The proposed S1 Corporation–Fundtech merger is in trouble. New York-based payments technology vendor ACI Worldwide said Tuesday it had submitted a bid to buy S1 Corp. for $540 million. The bid was an attempt to thwart the deal S1 had announced with Fundtech in June. ACI said it would pay $9.50 for S1’s outstanding shares and said its offer was a better one for S1 shareholders.

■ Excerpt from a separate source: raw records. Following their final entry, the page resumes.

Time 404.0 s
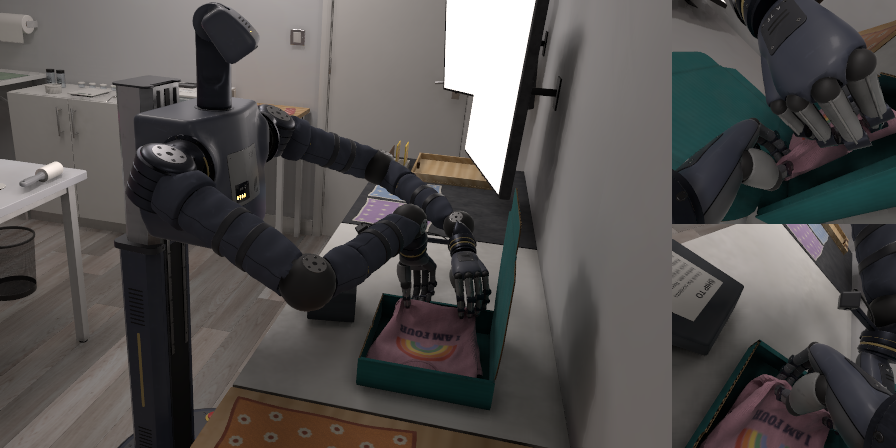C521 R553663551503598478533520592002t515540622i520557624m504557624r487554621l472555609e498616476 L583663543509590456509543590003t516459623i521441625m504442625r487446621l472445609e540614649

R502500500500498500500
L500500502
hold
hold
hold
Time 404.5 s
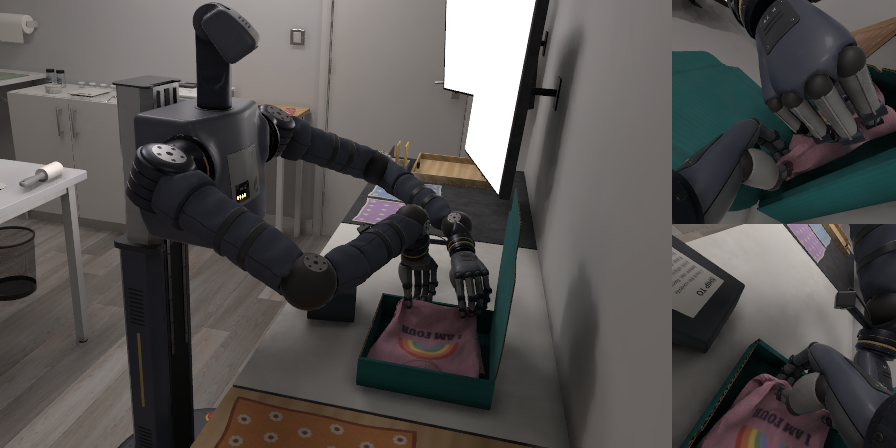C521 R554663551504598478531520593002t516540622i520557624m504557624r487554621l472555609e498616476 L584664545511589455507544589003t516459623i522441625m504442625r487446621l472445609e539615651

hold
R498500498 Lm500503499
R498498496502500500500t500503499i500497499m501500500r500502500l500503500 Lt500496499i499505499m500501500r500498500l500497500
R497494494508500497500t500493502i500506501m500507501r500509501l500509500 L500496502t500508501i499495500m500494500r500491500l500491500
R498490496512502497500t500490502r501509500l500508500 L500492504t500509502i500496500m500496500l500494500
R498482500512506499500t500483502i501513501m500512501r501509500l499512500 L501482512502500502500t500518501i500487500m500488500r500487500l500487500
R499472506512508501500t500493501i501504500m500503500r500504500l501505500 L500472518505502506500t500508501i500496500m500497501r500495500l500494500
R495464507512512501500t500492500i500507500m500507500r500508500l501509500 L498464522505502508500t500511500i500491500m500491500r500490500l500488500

In a letter to S1’s board, ACI’s CEO Philip Heasley said, “We believe that our premium stock and cash proposal is both financially and strategically superior to your proposed transaction with Fundtech,” American Banker’s Bank Technology News reported. In particular, Heasley mentioned, the proposed ACI transaction would deliver “annual cost synergies that are more than twice those contemplated in the proposed S1-Fundtech merger.”
“ACI’s proposal would provide S1 shareholders with a substantial premium and immediate cash value for their investment in S1, as well as the opportunity to participate in the significant upside potential of a combined ACI-S1,” Heasley said in a press release.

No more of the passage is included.